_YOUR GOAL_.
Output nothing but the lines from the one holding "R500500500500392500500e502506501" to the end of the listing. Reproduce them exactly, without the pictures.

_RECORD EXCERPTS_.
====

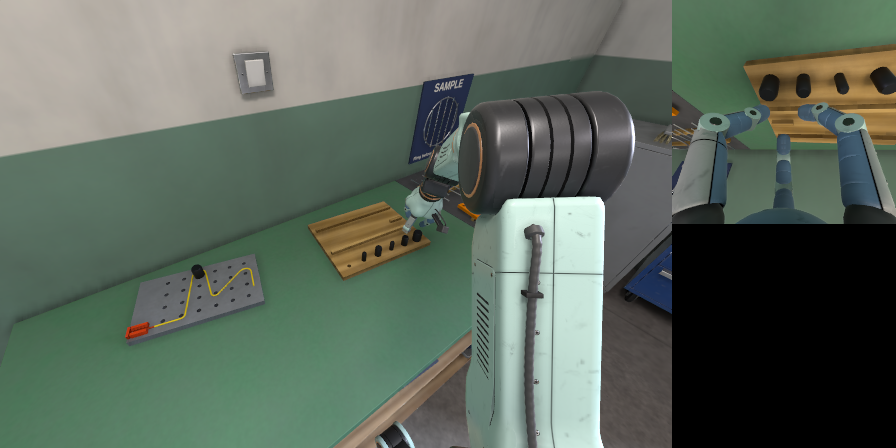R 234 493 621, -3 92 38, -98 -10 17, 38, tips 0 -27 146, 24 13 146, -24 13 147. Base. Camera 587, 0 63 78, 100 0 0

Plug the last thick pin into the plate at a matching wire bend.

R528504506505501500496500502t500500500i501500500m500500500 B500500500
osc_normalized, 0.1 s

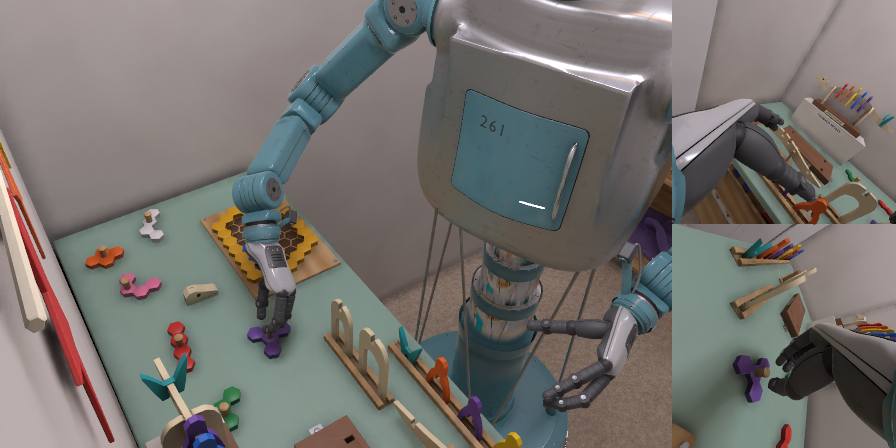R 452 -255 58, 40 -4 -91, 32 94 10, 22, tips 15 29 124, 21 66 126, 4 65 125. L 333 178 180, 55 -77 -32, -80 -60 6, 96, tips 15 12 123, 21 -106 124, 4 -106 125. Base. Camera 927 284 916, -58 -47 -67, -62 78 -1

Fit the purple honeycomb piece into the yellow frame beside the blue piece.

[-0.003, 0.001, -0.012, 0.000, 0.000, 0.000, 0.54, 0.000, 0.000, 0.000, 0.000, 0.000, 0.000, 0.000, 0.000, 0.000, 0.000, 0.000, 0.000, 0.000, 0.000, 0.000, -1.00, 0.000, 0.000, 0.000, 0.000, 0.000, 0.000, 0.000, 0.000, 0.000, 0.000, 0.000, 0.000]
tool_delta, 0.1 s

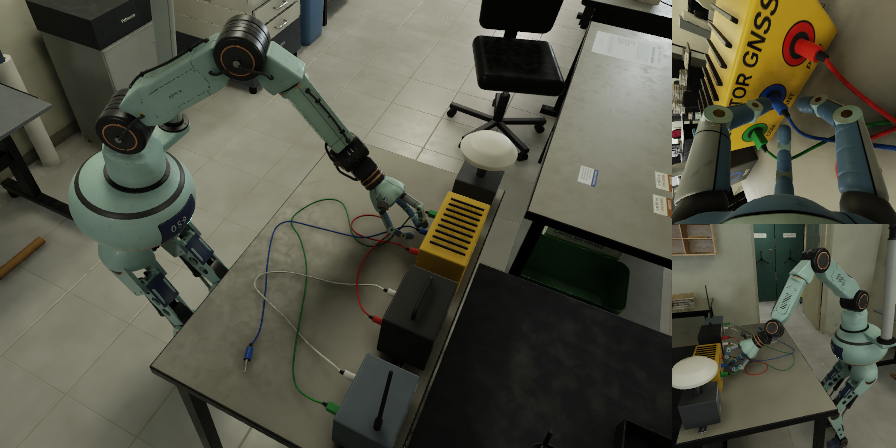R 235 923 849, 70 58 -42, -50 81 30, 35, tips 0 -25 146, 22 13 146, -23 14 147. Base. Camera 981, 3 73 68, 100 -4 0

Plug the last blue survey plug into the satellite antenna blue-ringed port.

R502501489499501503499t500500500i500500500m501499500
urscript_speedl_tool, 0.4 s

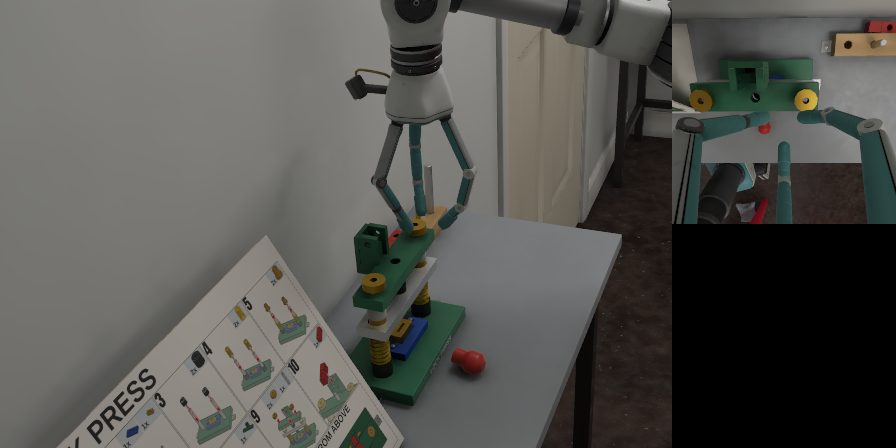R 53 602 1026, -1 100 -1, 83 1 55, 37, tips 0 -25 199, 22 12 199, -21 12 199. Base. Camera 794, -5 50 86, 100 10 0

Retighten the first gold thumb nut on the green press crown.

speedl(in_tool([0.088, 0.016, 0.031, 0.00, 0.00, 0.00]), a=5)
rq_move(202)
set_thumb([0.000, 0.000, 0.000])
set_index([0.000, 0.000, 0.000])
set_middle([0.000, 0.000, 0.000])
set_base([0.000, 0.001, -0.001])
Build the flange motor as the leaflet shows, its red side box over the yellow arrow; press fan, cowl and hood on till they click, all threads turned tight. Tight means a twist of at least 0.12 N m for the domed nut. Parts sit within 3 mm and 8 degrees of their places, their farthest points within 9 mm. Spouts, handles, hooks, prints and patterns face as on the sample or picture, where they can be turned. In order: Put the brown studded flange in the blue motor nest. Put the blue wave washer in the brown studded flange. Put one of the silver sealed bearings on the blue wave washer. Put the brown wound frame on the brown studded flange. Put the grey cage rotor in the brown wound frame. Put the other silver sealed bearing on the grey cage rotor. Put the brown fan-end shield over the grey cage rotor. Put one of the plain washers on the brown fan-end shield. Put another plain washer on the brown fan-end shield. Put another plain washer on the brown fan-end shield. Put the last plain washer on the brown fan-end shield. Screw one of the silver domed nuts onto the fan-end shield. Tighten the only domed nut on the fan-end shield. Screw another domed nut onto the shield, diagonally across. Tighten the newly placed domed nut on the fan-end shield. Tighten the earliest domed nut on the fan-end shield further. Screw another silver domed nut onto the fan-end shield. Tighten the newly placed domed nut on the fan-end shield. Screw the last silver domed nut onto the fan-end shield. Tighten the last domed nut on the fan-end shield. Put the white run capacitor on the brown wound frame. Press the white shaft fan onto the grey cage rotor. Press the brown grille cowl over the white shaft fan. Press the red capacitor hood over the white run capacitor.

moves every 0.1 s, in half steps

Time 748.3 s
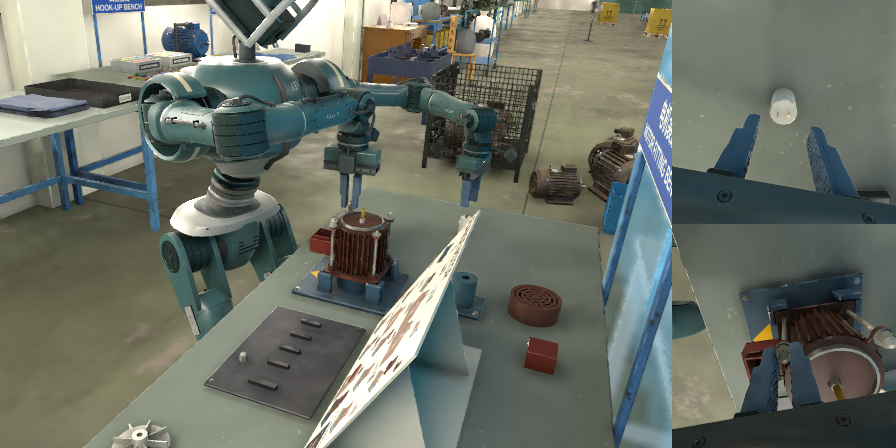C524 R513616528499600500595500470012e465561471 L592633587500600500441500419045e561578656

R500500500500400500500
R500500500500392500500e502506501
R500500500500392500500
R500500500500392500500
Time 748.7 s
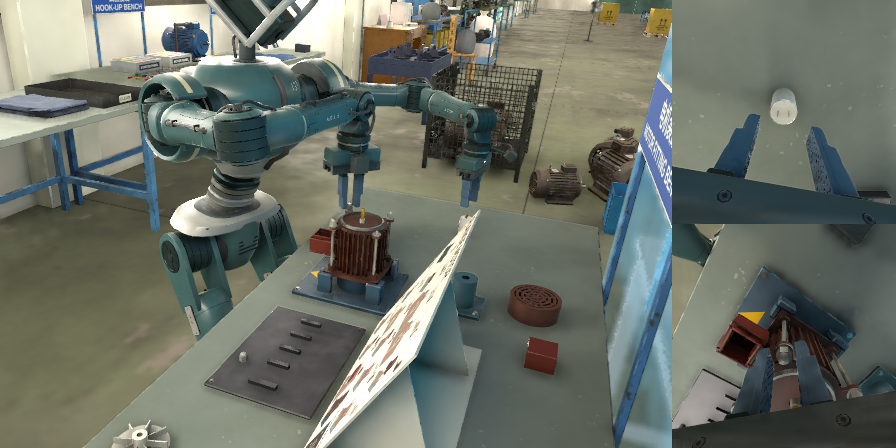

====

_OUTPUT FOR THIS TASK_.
R500500500500392500500e502506501
R500500500500392500500
R500500500500392500500
Time 748.7 s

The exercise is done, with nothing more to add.